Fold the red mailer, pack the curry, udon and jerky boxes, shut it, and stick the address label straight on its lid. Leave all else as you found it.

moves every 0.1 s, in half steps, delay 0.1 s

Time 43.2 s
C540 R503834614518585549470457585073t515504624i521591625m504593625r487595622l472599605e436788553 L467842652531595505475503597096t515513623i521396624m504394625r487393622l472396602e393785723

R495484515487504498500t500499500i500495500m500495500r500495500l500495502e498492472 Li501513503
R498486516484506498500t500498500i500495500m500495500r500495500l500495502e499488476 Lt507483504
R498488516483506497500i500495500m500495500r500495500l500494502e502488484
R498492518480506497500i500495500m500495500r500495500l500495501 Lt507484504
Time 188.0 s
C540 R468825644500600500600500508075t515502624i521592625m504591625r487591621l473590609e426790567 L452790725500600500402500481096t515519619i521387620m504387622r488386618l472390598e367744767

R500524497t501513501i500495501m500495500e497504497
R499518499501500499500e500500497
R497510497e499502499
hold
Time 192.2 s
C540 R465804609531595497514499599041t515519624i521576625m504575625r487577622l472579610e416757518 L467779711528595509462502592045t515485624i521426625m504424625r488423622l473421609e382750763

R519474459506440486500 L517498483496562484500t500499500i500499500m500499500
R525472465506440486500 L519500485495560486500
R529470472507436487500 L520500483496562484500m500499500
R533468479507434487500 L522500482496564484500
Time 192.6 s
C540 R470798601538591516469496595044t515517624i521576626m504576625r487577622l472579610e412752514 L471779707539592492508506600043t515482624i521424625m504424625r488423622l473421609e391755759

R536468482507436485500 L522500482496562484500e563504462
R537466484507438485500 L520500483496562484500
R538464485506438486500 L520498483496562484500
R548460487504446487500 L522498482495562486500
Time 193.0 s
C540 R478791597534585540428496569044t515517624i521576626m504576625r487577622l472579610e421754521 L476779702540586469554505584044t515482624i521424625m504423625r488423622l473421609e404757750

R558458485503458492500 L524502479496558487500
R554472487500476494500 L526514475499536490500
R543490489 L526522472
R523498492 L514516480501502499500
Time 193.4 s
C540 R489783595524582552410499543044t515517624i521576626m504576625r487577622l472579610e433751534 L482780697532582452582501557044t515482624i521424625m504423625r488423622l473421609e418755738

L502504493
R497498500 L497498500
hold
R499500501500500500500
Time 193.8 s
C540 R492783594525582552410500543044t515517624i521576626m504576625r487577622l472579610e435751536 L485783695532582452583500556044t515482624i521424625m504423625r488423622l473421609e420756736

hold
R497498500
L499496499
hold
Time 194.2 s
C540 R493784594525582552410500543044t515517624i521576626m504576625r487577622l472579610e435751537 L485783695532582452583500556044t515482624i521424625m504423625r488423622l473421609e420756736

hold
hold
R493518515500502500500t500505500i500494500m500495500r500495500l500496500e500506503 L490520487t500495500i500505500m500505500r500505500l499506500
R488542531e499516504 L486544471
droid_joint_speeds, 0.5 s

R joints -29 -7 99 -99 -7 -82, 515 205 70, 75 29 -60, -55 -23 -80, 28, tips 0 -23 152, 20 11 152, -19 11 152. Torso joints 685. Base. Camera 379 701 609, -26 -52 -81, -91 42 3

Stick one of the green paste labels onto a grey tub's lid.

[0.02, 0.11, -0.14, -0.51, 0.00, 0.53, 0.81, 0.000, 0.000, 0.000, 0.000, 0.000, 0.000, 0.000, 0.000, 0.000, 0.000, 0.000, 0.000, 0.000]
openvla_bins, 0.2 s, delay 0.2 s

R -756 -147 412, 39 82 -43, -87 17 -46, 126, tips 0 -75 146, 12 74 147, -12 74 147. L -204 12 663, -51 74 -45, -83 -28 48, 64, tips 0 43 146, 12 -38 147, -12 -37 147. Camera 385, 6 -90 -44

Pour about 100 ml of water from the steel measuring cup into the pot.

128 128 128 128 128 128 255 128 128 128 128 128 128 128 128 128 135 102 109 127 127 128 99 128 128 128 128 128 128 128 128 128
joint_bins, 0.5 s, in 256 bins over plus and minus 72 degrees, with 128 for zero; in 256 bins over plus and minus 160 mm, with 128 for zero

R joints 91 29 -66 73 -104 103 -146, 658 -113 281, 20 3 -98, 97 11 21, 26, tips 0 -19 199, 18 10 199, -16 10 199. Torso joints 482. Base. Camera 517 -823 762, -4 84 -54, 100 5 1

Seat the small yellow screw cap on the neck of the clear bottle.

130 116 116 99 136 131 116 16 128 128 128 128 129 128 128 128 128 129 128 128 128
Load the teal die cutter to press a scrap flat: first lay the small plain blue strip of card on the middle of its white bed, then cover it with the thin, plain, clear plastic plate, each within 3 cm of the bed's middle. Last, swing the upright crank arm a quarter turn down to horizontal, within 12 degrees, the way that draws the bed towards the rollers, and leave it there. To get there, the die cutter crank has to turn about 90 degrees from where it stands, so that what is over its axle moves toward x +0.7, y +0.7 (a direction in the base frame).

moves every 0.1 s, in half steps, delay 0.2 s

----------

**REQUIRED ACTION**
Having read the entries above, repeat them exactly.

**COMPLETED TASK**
Fold the red mailer, pack the curry, udon and jerky boxes, shut it, and stick the address label straight on its lid. Leave all else as you found it.

moves every 0.1 s, in half steps, delay 0.1 s

Time 43.2 s
C540 R503834614518585549470457585073t515504624i521591625m504593625r487595622l472599605e436788553 L467842652531595505475503597096t515513623i521396624m504394625r487393622l472396602e393785723

R495484515487504498500t500499500i500495500m500495500r500495500l500495502e498492472 Li501513503
R498486516484506498500t500498500i500495500m500495500r500495500l500495502e499488476 Lt507483504
R498488516483506497500i500495500m500495500r500495500l500494502e502488484
R498492518480506497500i500495500m500495500r500495500l500495501 Lt507484504
Time 188.0 s
C540 R468825644500600500600500508075t515502624i521592625m504591625r487591621l473590609e426790567 L452790725500600500402500481096t515519619i521387620m504387622r488386618l472390598e367744767

R500524497t501513501i500495501m500495500e497504497
R499518499501500499500e500500497
R497510497e499502499
hold
Time 192.2 s
C540 R465804609531595497514499599041t515519624i521576625m504575625r487577622l472579610e416757518 L467779711528595509462502592045t515485624i521426625m504424625r488423622l473421609e382750763

R519474459506440486500 L517498483496562484500t500499500i500499500m500499500
R525472465506440486500 L519500485495560486500
R529470472507436487500 L520500483496562484500m500499500
R533468479507434487500 L522500482496564484500
Time 192.6 s
C540 R470798601538591516469496595044t515517624i521576626m504576625r487577622l472579610e412752514 L471779707539592492508506600043t515482624i521424625m504424625r488423622l473421609e391755759

R536468482507436485500 L522500482496562484500e563504462
R537466484507438485500 L520500483496562484500
R538464485506438486500 L520498483496562484500
R548460487504446487500 L522498482495562486500
Time 193.0 s
C540 R478791597534585540428496569044t515517624i521576626m504576625r487577622l472579610e421754521 L476779702540586469554505584044t515482624i521424625m504423625r488423622l473421609e404757750

R558458485503458492500 L524502479496558487500
R554472487500476494500 L526514475499536490500
R543490489 L526522472
R523498492 L514516480501502499500
Time 193.4 s
C540 R489783595524582552410499543044t515517624i521576626m504576625r487577622l472579610e433751534 L482780697532582452582501557044t515482624i521424625m504423625r488423622l473421609e418755738

L502504493
R497498500 L497498500
hold
R499500501500500500500
Time 193.8 s
C540 R492783594525582552410500543044t515517624i521576626m504576625r487577622l472579610e435751536 L485783695532582452583500556044t515482624i521424625m504423625r488423622l473421609e420756736

hold
R497498500
L499496499
hold
Time 194.2 s
C540 R493784594525582552410500543044t515517624i521576626m504576625r487577622l472579610e435751537 L485783695532582452583500556044t515482624i521424625m504423625r488423622l473421609e420756736

hold
hold
R493518515500502500500t500505500i500494500m500495500r500495500l500496500e500506503 L490520487t500495500i500505500m500505500r500505500l499506500
R488542531e499516504 L486544471
droid_joint_speeds, 0.5 s

R joints -29 -7 99 -99 -7 -82, 515 205 70, 75 29 -60, -55 -23 -80, 28, tips 0 -23 152, 20 11 152, -19 11 152. Torso joints 685. Base. Camera 379 701 609, -26 -52 -81, -91 42 3

Stick one of the green paste labels onto a grey tub's lid.

[0.02, 0.11, -0.14, -0.51, 0.00, 0.53, 0.81, 0.000, 0.000, 0.000, 0.000, 0.000, 0.000, 0.000, 0.000, 0.000, 0.000, 0.000, 0.000, 0.000]
openvla_bins, 0.2 s, delay 0.2 s

R -756 -147 412, 39 82 -43, -87 17 -46, 126, tips 0 -75 146, 12 74 147, -12 74 147. L -204 12 663, -51 74 -45, -83 -28 48, 64, tips 0 43 146, 12 -38 147, -12 -37 147. Camera 385, 6 -90 -44

Pour about 100 ml of water from the steel measuring cup into the pot.

128 128 128 128 128 128 255 128 128 128 128 128 128 128 128 128 135 102 109 127 127 128 99 128 128 128 128 128 128 128 128 128
joint_bins, 0.5 s, in 256 bins over plus and minus 72 degrees, with 128 for zero; in 256 bins over plus and minus 160 mm, with 128 for zero

R joints 91 29 -66 73 -104 103 -146, 658 -113 281, 20 3 -98, 97 11 21, 26, tips 0 -19 199, 18 10 199, -16 10 199. Torso joints 482. Base. Camera 517 -823 762, -4 84 -54, 100 5 1

Seat the small yellow screw cap on the neck of the clear bottle.

130 116 116 99 136 131 116 16 128 128 128 128 129 128 128 128 128 129 128 128 128
Load the teal die cutter to press a scrap flat: first lay the small plain blue strip of card on the middle of its white bed, then cover it with the thin, plain, clear plastic plate, each within 3 cm of the bed's middle. Last, swing the upright crank arm a quarter turn down to horizontal, within 12 degrees, the way that draws the bed towards the rollers, and leave it there. To get there, the die cutter crank has to turn about 90 degrees from where it stands, so that what is over its axle moves toward x +0.7, y +0.7 (a direction in the base frame).

moves every 0.1 s, in half steps, delay 0.2 s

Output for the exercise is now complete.